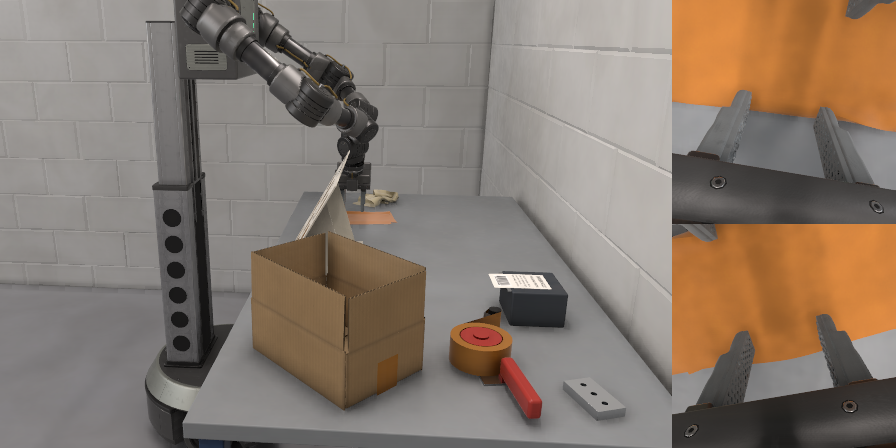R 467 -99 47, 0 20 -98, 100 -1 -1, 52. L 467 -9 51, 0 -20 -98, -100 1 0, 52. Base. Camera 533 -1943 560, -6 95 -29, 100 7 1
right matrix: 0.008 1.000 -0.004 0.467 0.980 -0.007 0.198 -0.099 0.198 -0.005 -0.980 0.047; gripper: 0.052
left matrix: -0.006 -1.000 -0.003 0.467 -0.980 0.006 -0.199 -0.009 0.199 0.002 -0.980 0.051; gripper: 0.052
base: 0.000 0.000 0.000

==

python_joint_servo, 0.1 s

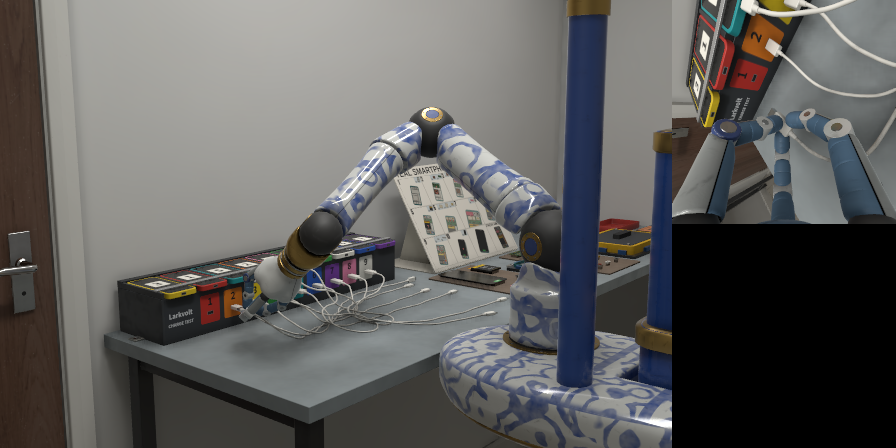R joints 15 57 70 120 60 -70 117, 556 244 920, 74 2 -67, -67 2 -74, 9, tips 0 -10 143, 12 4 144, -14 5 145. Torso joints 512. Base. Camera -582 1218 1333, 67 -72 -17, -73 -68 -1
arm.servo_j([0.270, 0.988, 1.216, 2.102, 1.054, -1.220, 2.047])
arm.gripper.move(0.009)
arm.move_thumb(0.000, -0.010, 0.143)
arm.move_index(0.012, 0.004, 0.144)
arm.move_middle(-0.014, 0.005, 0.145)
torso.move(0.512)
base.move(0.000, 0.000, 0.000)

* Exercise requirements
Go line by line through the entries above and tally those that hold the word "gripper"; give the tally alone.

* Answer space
3